Um zu relativieren, was denn nun unter einer harten CLL-Therapie (FC) zu verstehen ist, möchte ich Dir ein Beispiel aus meiner SHG geben: Ein 44 jähriger Patient ging zwischen den ambulant durchgeführten FC-Behandlungszyklen weiter seiner (körperlichen!) Arbeit nach! Auch alle anderen Teilnehmer, die in der Zwischenzeit mit FC behandelt wurden, hatten es sich wesentlich schlimmer ausgemalt, als es dann wirklich war. Allerdings muss ich auch erwähnen, dass fast alle sich zum Teil schon während der Therapie und auch lange Zeit danach mit Erkältungskrankheiten herum geplagt haben. Tritt so etwas während der Therapie auf, wird der nächste Zyklus verschoben, bis man wieder o.k. ist. In 2 Fällen wurde der Zoster-Virus (Windpockenerreger) reaktiviert, was sich schmerzhaft als Gürtelrose bemerkbar machte.

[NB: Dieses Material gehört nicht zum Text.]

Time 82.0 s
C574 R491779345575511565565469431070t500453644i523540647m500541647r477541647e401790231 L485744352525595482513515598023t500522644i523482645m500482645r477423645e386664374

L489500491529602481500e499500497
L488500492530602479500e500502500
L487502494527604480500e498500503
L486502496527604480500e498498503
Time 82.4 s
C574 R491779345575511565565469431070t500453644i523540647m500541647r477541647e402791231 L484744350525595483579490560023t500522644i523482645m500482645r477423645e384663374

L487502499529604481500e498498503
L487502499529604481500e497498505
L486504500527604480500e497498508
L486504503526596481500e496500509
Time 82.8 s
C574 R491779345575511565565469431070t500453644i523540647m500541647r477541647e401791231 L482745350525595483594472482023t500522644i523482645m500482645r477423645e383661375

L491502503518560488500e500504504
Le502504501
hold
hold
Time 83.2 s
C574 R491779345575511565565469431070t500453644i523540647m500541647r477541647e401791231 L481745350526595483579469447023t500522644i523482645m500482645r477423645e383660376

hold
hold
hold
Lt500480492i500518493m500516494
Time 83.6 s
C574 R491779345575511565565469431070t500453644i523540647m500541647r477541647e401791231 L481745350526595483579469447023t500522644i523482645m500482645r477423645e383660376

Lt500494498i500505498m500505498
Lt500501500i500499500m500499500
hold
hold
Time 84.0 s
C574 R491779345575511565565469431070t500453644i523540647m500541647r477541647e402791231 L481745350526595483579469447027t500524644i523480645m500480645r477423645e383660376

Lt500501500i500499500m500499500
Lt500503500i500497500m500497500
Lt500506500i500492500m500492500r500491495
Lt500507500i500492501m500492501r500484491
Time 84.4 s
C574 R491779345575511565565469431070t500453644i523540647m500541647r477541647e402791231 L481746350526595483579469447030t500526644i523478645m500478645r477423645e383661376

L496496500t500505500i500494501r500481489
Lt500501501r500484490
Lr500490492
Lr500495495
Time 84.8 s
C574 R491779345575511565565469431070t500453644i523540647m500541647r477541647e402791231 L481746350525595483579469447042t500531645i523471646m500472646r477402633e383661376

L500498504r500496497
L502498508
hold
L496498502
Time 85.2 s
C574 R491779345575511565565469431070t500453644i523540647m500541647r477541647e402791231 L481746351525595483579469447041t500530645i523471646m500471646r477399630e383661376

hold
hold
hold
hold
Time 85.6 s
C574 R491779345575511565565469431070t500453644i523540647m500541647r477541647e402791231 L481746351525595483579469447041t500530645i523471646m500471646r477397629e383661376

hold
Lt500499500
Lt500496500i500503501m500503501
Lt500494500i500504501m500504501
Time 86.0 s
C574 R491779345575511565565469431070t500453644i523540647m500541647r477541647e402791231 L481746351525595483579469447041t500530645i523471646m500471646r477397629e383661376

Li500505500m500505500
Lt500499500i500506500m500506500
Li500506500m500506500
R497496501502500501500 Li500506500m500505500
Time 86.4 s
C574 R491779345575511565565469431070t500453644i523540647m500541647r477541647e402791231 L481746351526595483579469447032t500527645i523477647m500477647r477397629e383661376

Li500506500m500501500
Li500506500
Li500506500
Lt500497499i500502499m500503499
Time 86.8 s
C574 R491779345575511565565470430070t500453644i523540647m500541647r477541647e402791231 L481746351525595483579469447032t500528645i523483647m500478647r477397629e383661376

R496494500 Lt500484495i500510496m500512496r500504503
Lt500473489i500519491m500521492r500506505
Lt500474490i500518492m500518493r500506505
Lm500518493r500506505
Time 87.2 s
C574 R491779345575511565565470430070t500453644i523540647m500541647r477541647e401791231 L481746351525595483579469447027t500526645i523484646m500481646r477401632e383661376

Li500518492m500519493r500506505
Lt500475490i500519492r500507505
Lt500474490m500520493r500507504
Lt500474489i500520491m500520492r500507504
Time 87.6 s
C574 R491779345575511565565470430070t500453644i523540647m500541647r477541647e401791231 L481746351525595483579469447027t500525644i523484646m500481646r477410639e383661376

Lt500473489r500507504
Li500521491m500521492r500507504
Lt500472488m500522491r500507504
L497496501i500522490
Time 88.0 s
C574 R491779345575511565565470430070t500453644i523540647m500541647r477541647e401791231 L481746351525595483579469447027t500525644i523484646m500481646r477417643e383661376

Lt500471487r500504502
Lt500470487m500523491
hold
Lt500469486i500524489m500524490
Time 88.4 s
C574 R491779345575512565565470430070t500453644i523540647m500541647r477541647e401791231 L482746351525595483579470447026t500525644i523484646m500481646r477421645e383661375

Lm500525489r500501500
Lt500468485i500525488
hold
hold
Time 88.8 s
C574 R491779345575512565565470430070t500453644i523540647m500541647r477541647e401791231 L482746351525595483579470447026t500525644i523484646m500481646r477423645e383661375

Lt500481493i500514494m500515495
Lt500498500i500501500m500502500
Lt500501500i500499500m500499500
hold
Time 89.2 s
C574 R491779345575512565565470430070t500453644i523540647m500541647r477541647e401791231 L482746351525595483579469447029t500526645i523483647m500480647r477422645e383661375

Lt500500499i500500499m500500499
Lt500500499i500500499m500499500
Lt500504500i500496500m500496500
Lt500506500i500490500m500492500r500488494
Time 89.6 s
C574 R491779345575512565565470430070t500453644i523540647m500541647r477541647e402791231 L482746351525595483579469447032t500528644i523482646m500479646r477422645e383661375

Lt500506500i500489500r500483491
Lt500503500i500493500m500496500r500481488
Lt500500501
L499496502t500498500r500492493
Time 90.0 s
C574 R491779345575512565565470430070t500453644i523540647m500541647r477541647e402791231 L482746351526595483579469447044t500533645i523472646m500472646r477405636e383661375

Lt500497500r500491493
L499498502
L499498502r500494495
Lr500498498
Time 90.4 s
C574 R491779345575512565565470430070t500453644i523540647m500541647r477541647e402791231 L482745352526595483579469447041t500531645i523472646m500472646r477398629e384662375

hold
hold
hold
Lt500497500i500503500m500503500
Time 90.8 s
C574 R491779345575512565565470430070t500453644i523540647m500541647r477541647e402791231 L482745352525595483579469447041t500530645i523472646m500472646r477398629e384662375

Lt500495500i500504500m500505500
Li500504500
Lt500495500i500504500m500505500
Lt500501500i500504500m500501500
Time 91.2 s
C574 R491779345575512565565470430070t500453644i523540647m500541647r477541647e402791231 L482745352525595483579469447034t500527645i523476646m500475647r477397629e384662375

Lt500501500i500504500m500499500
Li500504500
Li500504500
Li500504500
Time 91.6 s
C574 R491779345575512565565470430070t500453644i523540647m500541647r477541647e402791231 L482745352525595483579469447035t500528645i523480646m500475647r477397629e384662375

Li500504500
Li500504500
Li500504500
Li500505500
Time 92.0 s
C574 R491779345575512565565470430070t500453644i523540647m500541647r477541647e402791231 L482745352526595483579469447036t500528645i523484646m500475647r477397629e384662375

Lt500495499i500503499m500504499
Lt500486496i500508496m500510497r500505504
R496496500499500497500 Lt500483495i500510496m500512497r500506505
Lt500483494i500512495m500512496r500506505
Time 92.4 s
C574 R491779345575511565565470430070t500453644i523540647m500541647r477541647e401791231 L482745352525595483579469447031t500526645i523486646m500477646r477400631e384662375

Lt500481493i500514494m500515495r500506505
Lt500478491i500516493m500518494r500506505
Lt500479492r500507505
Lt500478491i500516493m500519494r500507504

Es stellt sich mir so dar, dass die CLL-Chemotherapien eigentlich alle relativ gut verträglich sind, es gibt wesentlich Schlimmeres. Die Unterschiede liegen vermutlich mehr in ihrer Wirkung auf das Immunsystem. Da unter FC auch viele gesunde Zellen zerstört werden, ist seine Erholungsphase erheblich länger und man hat sich deshalb auch entsprechend länger vor Infektionen in Acht zu nehmen. Als Belohnung gibt es dann eine entsprechend lange symptomfreie Zeit ohne.
Bei einem Teilnehmer musste die FC-Therapie nach dem ersten Zyklus wegen schwerer Unverträglichkeit abgebrochen werden. Als Ursache dafür stellte sich jedoch heraus, dass es nicht die Chemo selbst, sondern das begleitend verabreichte Antibiotikum war, auf das er allergisch reagierte. Obwohl bei ihm nur ein Zyklus verabreicht wurde, ist er heute, ein Jahr danach, immer noch in guter Remission. Die Therapie soll jetzt mit einem anderen Antibiotikum fortgesetzt werden. Bei einigen Teilnehmern trat Übelkeit auf, was aber nicht sein muss. Als Patient muss man in einem solchen Fall sofort meckern. Durch Wechsel auf ein anderes antiemetisches Medikament konnte die Übelkeit auf ein erträgliches Maß abgemildert werden.